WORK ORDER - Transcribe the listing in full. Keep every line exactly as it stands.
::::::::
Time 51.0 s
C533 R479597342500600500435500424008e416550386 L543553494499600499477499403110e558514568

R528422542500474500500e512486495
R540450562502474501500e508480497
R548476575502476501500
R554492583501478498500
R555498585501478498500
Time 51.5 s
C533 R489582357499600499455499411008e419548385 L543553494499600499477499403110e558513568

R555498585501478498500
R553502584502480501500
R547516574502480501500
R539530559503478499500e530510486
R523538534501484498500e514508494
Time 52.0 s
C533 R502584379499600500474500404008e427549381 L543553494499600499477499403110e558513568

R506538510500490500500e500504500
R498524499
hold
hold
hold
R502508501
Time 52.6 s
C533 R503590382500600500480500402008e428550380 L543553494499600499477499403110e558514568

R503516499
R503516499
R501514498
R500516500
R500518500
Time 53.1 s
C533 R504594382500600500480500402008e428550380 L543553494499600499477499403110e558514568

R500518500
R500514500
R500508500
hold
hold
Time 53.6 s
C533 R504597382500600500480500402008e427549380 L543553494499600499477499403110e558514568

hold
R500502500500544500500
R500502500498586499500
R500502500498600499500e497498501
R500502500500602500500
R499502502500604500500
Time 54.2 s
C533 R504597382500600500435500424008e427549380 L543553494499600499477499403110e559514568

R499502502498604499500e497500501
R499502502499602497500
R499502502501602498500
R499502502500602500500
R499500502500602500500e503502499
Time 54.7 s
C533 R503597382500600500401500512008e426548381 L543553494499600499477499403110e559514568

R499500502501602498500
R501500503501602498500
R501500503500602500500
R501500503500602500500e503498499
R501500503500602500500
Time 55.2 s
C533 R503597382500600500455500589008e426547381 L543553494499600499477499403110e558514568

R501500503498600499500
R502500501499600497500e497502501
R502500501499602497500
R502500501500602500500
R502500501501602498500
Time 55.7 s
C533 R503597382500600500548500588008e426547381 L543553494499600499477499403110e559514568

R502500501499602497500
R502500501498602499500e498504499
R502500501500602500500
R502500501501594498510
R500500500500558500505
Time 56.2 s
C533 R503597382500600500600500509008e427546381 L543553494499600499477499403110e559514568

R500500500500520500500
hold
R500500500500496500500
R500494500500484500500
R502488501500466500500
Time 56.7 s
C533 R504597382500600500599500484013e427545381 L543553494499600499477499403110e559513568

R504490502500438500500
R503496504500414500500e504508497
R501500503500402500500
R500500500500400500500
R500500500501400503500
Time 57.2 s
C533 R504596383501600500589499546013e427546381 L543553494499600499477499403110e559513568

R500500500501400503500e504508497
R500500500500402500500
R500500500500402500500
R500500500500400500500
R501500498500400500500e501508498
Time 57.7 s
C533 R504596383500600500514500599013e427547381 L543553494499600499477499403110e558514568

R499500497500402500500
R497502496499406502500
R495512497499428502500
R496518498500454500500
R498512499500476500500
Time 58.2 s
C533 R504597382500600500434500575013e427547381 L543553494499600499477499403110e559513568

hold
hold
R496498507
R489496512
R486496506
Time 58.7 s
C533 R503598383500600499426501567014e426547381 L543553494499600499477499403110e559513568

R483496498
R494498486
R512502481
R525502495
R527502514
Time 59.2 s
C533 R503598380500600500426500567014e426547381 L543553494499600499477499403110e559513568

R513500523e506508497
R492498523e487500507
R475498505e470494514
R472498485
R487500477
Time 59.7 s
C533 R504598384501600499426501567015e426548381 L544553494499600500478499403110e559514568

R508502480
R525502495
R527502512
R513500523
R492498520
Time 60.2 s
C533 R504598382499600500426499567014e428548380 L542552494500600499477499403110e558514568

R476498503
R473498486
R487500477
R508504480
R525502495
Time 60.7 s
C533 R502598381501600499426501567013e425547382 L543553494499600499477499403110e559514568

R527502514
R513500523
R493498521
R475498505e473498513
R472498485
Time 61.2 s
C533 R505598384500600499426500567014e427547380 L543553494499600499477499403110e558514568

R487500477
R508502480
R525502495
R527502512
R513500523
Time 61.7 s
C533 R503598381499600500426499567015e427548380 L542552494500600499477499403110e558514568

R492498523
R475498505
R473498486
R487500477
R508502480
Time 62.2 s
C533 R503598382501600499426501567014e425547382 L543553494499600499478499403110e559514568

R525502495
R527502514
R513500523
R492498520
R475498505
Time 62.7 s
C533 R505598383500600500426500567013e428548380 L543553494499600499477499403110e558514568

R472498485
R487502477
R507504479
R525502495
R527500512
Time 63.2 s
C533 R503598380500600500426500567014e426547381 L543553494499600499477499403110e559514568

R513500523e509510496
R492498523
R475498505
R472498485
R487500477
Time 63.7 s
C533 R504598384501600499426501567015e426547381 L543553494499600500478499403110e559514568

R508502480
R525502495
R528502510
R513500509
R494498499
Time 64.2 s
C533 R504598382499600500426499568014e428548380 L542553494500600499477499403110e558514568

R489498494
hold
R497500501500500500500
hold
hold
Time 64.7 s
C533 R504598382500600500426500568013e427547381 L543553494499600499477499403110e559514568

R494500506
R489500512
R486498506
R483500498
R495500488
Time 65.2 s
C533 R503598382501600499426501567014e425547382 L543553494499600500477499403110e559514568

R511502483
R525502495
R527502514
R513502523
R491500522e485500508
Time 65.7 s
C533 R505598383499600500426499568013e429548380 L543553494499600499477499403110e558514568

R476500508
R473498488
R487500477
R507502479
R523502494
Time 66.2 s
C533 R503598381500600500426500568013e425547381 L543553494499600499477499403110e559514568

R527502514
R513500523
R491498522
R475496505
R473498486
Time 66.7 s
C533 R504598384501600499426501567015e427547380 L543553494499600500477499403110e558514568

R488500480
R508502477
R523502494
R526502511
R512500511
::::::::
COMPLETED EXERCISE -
Time 51.0 s
C533 R479597342500600500435500424008e416550386 L543553494499600499477499403110e558514568

R528422542500474500500e512486495
R540450562502474501500e508480497
R548476575502476501500
R554492583501478498500
R555498585501478498500
Time 51.5 s
C533 R489582357499600499455499411008e419548385 L543553494499600499477499403110e558513568

R555498585501478498500
R553502584502480501500
R547516574502480501500
R539530559503478499500e530510486
R523538534501484498500e514508494
Time 52.0 s
C533 R502584379499600500474500404008e427549381 L543553494499600499477499403110e558513568

R506538510500490500500e500504500
R498524499
hold
hold
hold
R502508501
Time 52.6 s
C533 R503590382500600500480500402008e428550380 L543553494499600499477499403110e558514568

R503516499
R503516499
R501514498
R500516500
R500518500
Time 53.1 s
C533 R504594382500600500480500402008e428550380 L543553494499600499477499403110e558514568

R500518500
R500514500
R500508500
hold
hold
Time 53.6 s
C533 R504597382500600500480500402008e427549380 L543553494499600499477499403110e558514568

hold
R500502500500544500500
R500502500498586499500
R500502500498600499500e497498501
R500502500500602500500
R499502502500604500500
Time 54.2 s
C533 R504597382500600500435500424008e427549380 L543553494499600499477499403110e559514568

R499502502498604499500e497500501
R499502502499602497500
R499502502501602498500
R499502502500602500500
R499500502500602500500e503502499
Time 54.7 s
C533 R503597382500600500401500512008e426548381 L543553494499600499477499403110e559514568

R499500502501602498500
R501500503501602498500
R501500503500602500500
R501500503500602500500e503498499
R501500503500602500500
Time 55.2 s
C533 R503597382500600500455500589008e426547381 L543553494499600499477499403110e558514568

R501500503498600499500
R502500501499600497500e497502501
R502500501499602497500
R502500501500602500500
R502500501501602498500
Time 55.7 s
C533 R503597382500600500548500588008e426547381 L543553494499600499477499403110e559514568

R502500501499602497500
R502500501498602499500e498504499
R502500501500602500500
R502500501501594498510
R500500500500558500505
Time 56.2 s
C533 R503597382500600500600500509008e427546381 L543553494499600499477499403110e559514568

R500500500500520500500
hold
R500500500500496500500
R500494500500484500500
R502488501500466500500
Time 56.7 s
C533 R504597382500600500599500484013e427545381 L543553494499600499477499403110e559513568

R504490502500438500500
R503496504500414500500e504508497
R501500503500402500500
R500500500500400500500
R500500500501400503500
Time 57.2 s
C533 R504596383501600500589499546013e427546381 L543553494499600499477499403110e559513568

R500500500501400503500e504508497
R500500500500402500500
R500500500500402500500
R500500500500400500500
R501500498500400500500e501508498
Time 57.7 s
C533 R504596383500600500514500599013e427547381 L543553494499600499477499403110e558514568

R499500497500402500500
R497502496499406502500
R495512497499428502500
R496518498500454500500
R498512499500476500500
Time 58.2 s
C533 R504597382500600500434500575013e427547381 L543553494499600499477499403110e559513568

hold
hold
R496498507
R489496512
R486496506
Time 58.7 s
C533 R503598383500600499426501567014e426547381 L543553494499600499477499403110e559513568

R483496498
R494498486
R512502481
R525502495
R527502514
Time 59.2 s
C533 R503598380500600500426500567014e426547381 L543553494499600499477499403110e559513568

R513500523e506508497
R492498523e487500507
R475498505e470494514
R472498485
R487500477
Time 59.7 s
C533 R504598384501600499426501567015e426548381 L544553494499600500478499403110e559514568

R508502480
R525502495
R527502512
R513500523
R492498520
Time 60.2 s
C533 R504598382499600500426499567014e428548380 L542552494500600499477499403110e558514568

R476498503
R473498486
R487500477
R508504480
R525502495
Time 60.7 s
C533 R502598381501600499426501567013e425547382 L543553494499600499477499403110e559514568

R527502514
R513500523
R493498521
R475498505e473498513
R472498485
Time 61.2 s
C533 R505598384500600499426500567014e427547380 L543553494499600499477499403110e558514568

R487500477
R508502480
R525502495
R527502512
R513500523
Time 61.7 s
C533 R503598381499600500426499567015e427548380 L542552494500600499477499403110e558514568

R492498523
R475498505
R473498486
R487500477
R508502480
Time 62.2 s
C533 R503598382501600499426501567014e425547382 L543553494499600499478499403110e559514568

R525502495
R527502514
R513500523
R492498520
R475498505
Time 62.7 s
C533 R505598383500600500426500567013e428548380 L543553494499600499477499403110e558514568

R472498485
R487502477
R507504479
R525502495
R527500512
Time 63.2 s
C533 R503598380500600500426500567014e426547381 L543553494499600499477499403110e559514568

R513500523e509510496
R492498523
R475498505
R472498485
R487500477
Time 63.7 s
C533 R504598384501600499426501567015e426547381 L543553494499600500478499403110e559514568

R508502480
R525502495
R528502510
R513500509
R494498499
Time 64.2 s
C533 R504598382499600500426499568014e428548380 L542553494500600499477499403110e558514568

R489498494
hold
R497500501500500500500
hold
hold
Time 64.7 s
C533 R504598382500600500426500568013e427547381 L543553494499600499477499403110e559514568

R494500506
R489500512
R486498506
R483500498
R495500488
Time 65.2 s
C533 R503598382501600499426501567014e425547382 L543553494499600500477499403110e559514568

R511502483
R525502495
R527502514
R513502523
R491500522e485500508
Time 65.7 s
C533 R505598383499600500426499568013e429548380 L543553494499600499477499403110e558514568

R476500508
R473498488
R487500477
R507502479
R523502494
Time 66.2 s
C533 R503598381500600500426500568013e425547381 L543553494499600499477499403110e559514568

R527502514
R513500523
R491498522
R475496505
R473498486
Time 66.7 s
C533 R504598384501600499426501567015e427547380 L543553494499600500477499403110e558514568

R488500480
R508502477
R523502494
R526502511
R512500511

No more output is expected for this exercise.